New Zealanders in open marriages have found validation in headlines about celebrities who share their lifestyles. "Sharing" being the operative word.
"OPEN MARRIAGE destroyed Ashton and Demi's relationship!" cried one tabloid. "Did Ashton and Demi have an OPEN MARRIAGE?" spat another. When Hollywood couple Ashton Kutcher and Demi Moore split last month amid rumours of having an alternative union, the press had a field day. The astonishment and bewilderment over a couple engaging in such a lifestyle was screamed from the front pages.
We live in a society that is more sexually liberated than ever, yet open relationships - a relationship in which both partners are allowed to have sex with other people - is one of the last remaining taboos.
Actress Tilda Swinton caused similar ripples when she gave a frank interview in 2008 explaining her unusual living arrangements. She and her long-term partner, the artist and playwright John Byrne, have been together for more than a decade and live with their twins in Scotland... along with her 33-year-old lover Sandro Kopp. When pressed, she remarked: "We are all a family. What you must also know is that we are all very happy."
So can open relationships work? Jenny Block, the writer and author of Open: Love, Sex and Life in an Open Marriage, thinks so. The 41-year-old mother of one is the poster girl for open marriage in the US, describing herself as "the most average-looking, regular soccer-mom type". Having married her husband, Christopher, in 1997, Block embarked on an affair with another woman three years later.
When she finally came clean to her husband, she found his response fascinating.
"It was the trust thing rather than the sex thing that had hurt him, so I began to ask myself which was more important and what was marriage really based on?"
They decided to embark on an open marriage, albeit with certain ground rules: complete honesty and no carrying on with someone else from their neighbourhood. Block has a girlfriend, Jemma, who has her own apartment but is considered part of the family. While Jemma and Christopher don't have a sexual relationship, he is free to date other women. Keeping up?
Her 13-year-old daughter is aware of the situation and the couple have elected to answer any questions as they come. But Block stresses that theirs is not some wild household. "We couldn't be any more mainstream if we tried," she said. "Saturday night is Scrabble and Chinese take-out."
Despite Block extolling all that open marriage has to offer, it shouldn't come without certain warnings; jealousy being the most obvious catalyst for causing cracks. "It really depends on the couple and what their values are but generally it doesn't work because eventually somebody will form an outside attachment and that will cause problems with the primary relationship," Mandy Kloppers, a relationship psychologist and counsellor, said.
"It's common to see one person coerced into it because they want to keep their partner happy and want to keep an eye on them," she said. "If you have an unstable relationship to begin with then you're asking for trouble by doing this type of thing."
Still, in modern, Western society perhaps it is possible that such ways of life can offer happiness for those involved.
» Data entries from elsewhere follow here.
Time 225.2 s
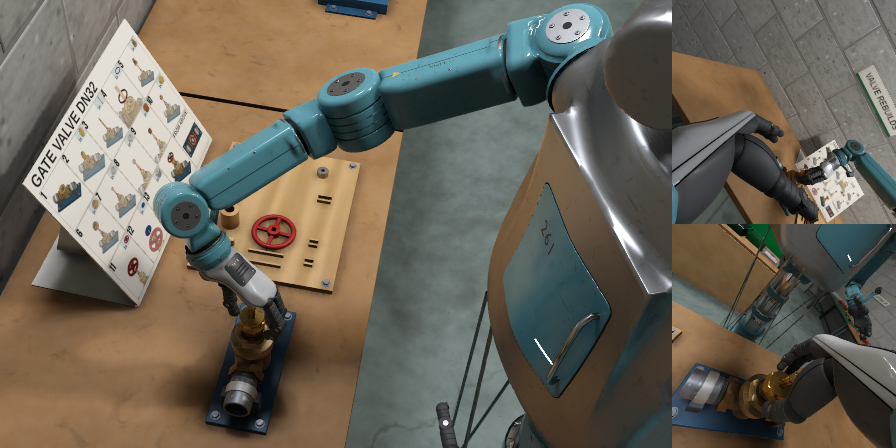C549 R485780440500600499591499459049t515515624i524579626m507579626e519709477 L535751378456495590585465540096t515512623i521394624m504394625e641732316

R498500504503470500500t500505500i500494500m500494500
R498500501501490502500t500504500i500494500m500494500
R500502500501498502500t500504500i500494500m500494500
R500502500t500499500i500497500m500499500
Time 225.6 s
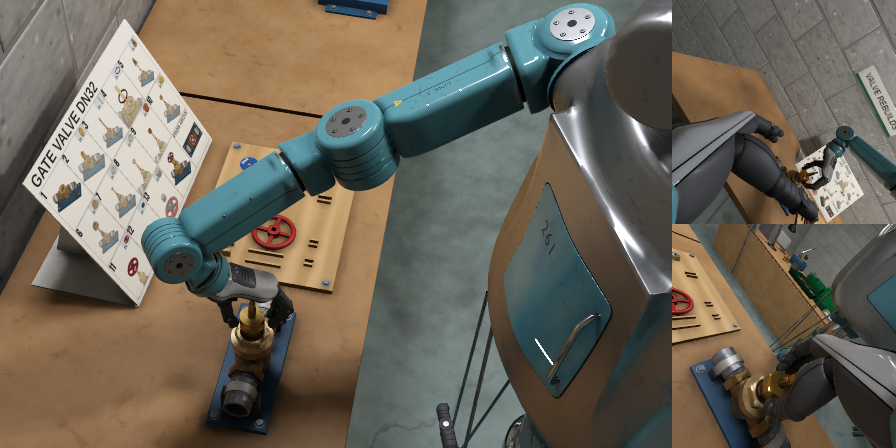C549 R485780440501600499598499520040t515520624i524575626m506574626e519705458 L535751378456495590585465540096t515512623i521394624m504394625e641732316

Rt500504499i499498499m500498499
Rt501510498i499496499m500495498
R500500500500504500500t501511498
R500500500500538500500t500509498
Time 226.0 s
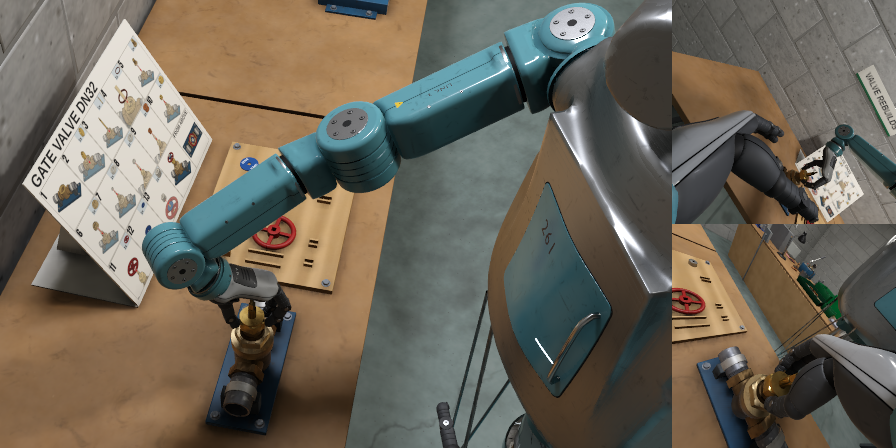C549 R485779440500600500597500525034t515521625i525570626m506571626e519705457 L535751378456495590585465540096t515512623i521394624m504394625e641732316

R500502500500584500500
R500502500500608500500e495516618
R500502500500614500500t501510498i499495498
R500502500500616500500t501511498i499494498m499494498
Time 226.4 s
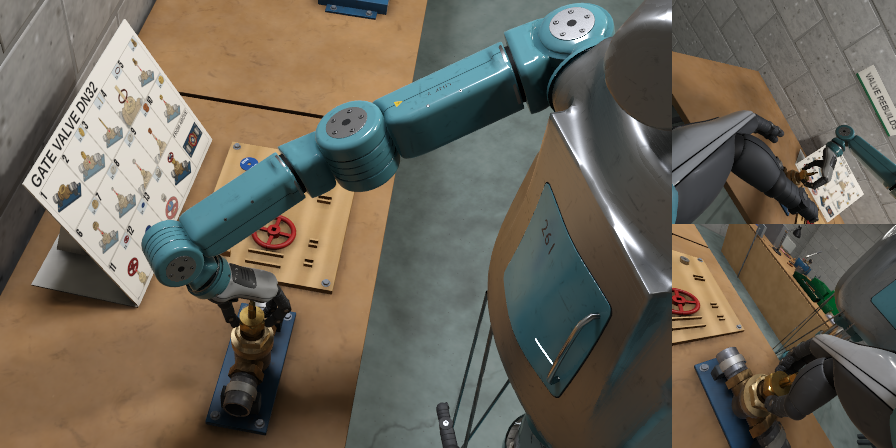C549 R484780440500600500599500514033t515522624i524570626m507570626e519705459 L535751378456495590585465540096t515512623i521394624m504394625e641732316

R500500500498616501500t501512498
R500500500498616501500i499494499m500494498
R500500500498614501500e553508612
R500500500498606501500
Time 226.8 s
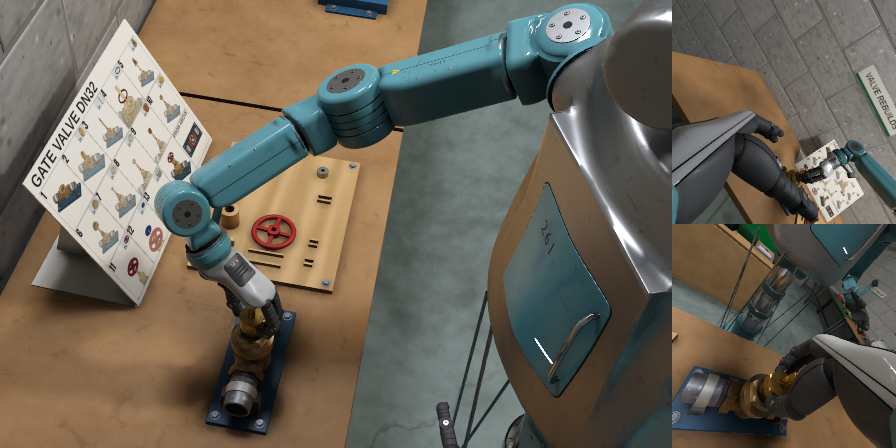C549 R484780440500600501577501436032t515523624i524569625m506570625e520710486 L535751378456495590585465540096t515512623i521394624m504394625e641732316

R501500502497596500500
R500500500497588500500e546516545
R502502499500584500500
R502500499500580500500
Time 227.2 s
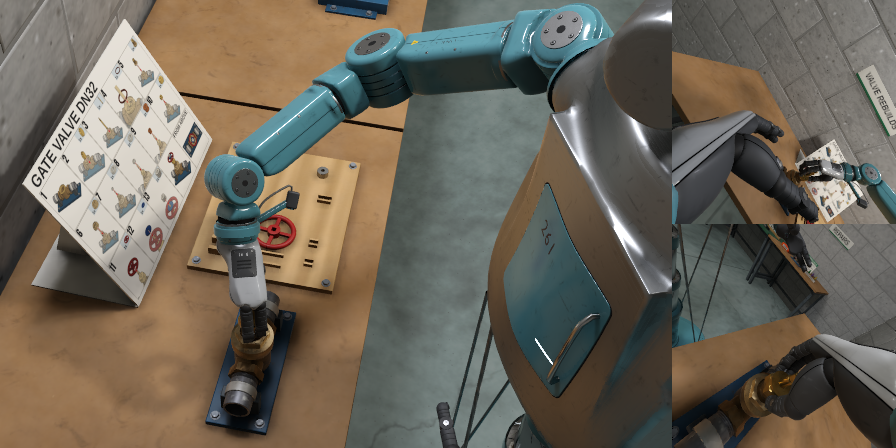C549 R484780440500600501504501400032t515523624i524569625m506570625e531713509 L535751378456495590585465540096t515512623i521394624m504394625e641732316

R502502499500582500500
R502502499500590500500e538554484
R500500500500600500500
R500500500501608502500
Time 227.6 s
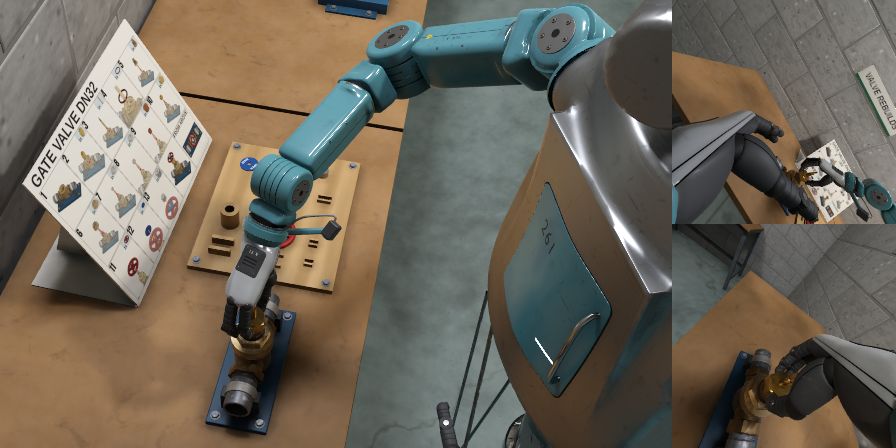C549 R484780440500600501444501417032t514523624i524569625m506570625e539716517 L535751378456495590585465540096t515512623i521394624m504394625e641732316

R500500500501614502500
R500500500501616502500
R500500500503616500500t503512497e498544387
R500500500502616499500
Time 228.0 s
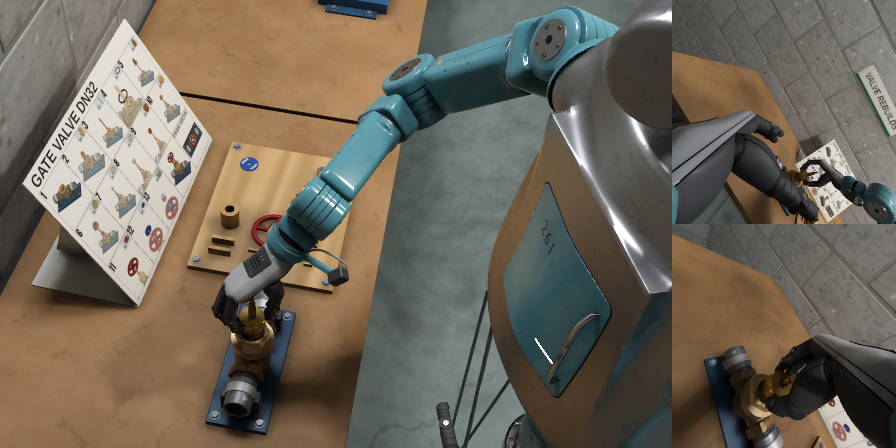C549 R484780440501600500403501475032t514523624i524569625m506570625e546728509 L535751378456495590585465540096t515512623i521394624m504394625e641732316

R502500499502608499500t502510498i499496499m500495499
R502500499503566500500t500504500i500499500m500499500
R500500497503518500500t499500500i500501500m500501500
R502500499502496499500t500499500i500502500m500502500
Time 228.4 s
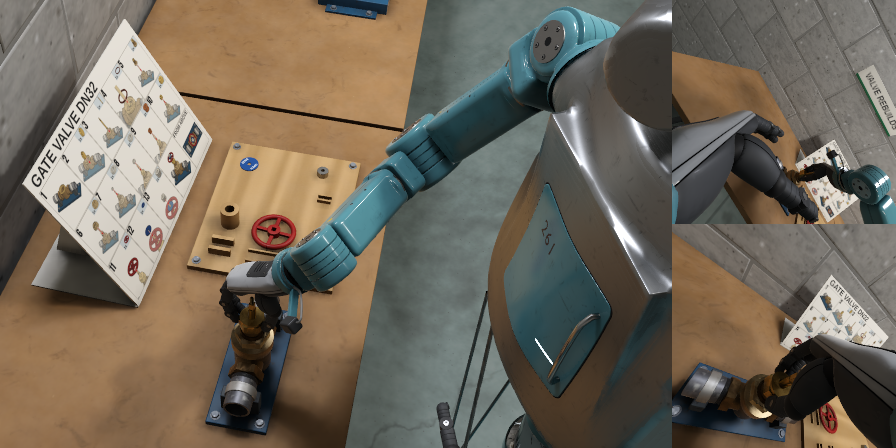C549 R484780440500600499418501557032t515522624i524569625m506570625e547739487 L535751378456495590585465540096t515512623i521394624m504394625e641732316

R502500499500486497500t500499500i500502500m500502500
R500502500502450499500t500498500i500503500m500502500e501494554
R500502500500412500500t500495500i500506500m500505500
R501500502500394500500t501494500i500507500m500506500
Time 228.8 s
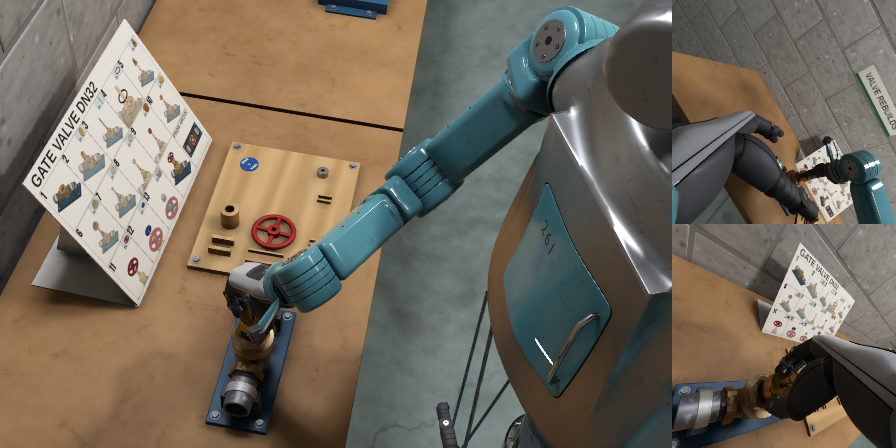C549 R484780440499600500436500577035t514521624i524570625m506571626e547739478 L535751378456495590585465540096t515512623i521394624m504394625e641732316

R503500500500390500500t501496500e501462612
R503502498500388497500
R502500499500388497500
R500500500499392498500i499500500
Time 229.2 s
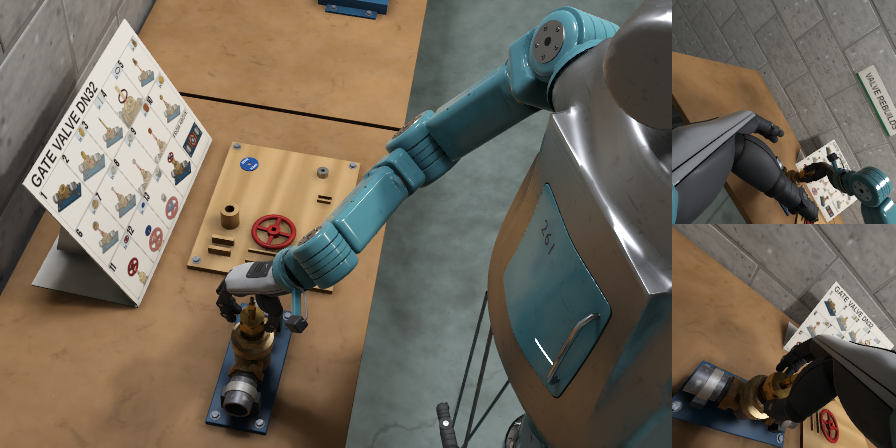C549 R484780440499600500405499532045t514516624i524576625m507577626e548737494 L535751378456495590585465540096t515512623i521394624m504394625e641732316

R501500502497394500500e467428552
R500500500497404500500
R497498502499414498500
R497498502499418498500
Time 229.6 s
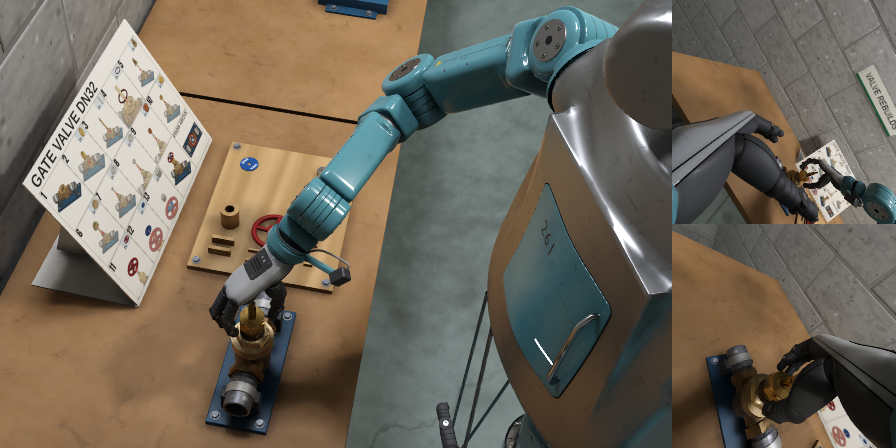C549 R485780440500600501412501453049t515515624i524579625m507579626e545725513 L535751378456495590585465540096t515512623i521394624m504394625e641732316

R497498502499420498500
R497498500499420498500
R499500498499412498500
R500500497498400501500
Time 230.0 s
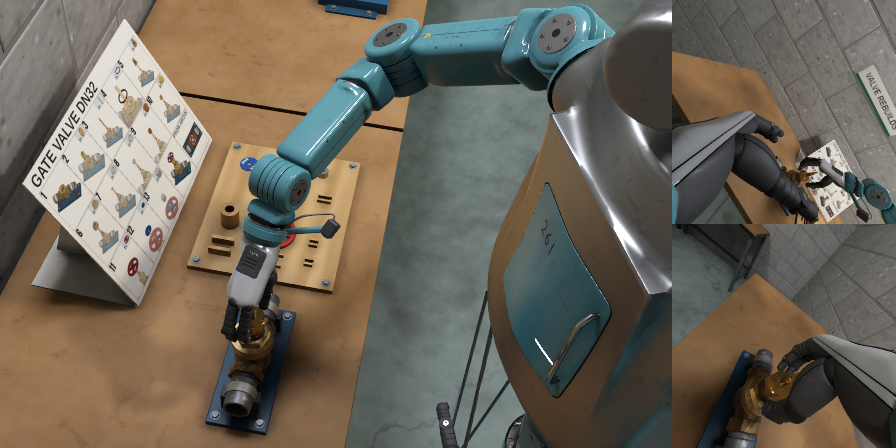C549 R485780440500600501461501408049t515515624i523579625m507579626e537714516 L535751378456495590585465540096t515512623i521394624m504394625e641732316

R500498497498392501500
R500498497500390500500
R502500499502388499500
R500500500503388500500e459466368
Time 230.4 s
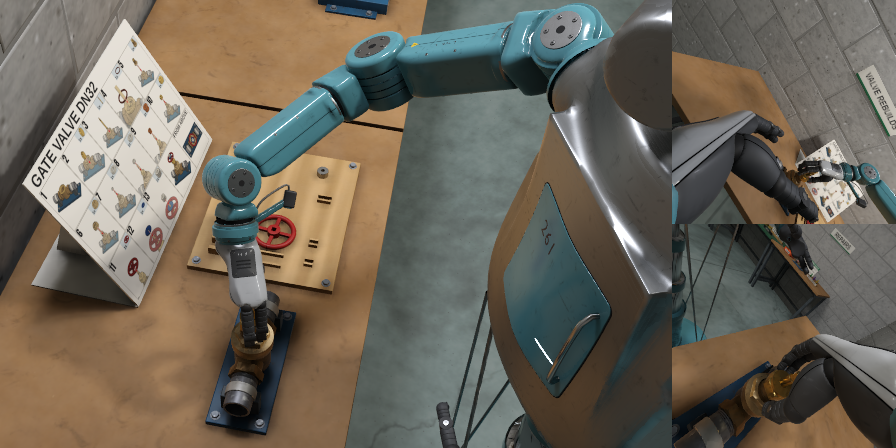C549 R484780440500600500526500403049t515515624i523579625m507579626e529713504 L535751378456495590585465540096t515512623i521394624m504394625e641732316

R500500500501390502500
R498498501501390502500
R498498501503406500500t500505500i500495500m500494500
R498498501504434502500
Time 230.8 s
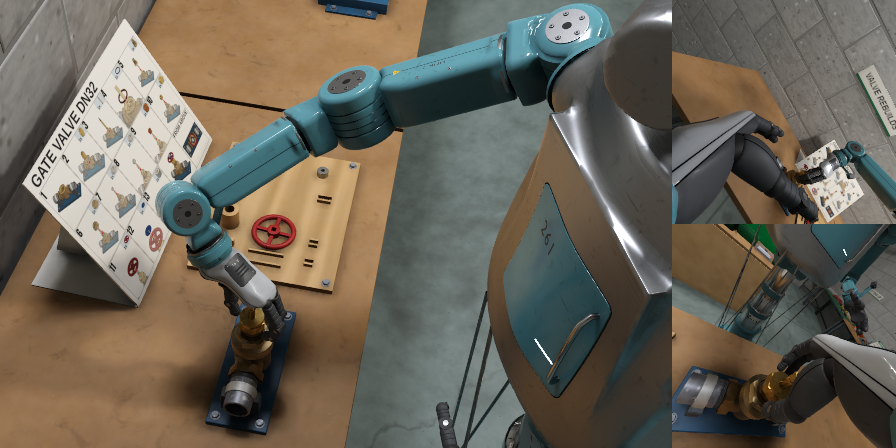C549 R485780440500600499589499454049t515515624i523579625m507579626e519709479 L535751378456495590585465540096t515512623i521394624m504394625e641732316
It might not be for everyone, but maybe we have to accept that there is no one-size-fits-all approach to love. And for those who find the arrangement emotionally fulfilling, perhaps it's not such a shocking set-up after all.
- Gillian Orr, Independent
* * *
Kiwi triples' say that monogamy is not for all
Steve sleeps with his wife every second night. The other nights he is in the next room, sleeping with his other wife.
The 54-year-old from Christchurch says he has happy and loving relationships with both women, all living together.
Steve says he has always been interested in polyamory relationships and now he has found one that works for all three of them.
He calls both women his wives: "We're not a couple, we're a triple."
He and his legal wife had been together for 10 years and married for six years when they welcomed another woman into their marriage in a "commitment ceremony" surrounded by friends and family.
"We had always been exploring the poly thing. We had considered it with other people but it had never come off as a long-term thing. We have an understanding that the western ideal of monogamy is not for everyone. It is a societal construct."
Steve and his wives believe that it is entirely possible to love more than one person. "Parents love their children equally, so why can't adults love more than one person? It does not destroy a marriage. In many ways it enriches it. We are happy."
He and his wife had met the other woman at a club in Christchurch two years ago. He fell in love with her as their friendship developed. His wife was supportive and also loves her, but they are just friends.
"They are not sexually intimate with each other; they are more like best friends than lovers."
His "second wife" moved into their home in February.
"The green-eyed monster does occasionally rear its head, but if we talk about it, it's fine," he adds.
He and his first wife each have adult children from previous relationships. "Our respective families are aware, we are not hiding anything. Our children are all grown; they are all over 20 and in their own relationships. My son struggles with us. My wife's daughter doesn't like it. It's just weird to her," he says.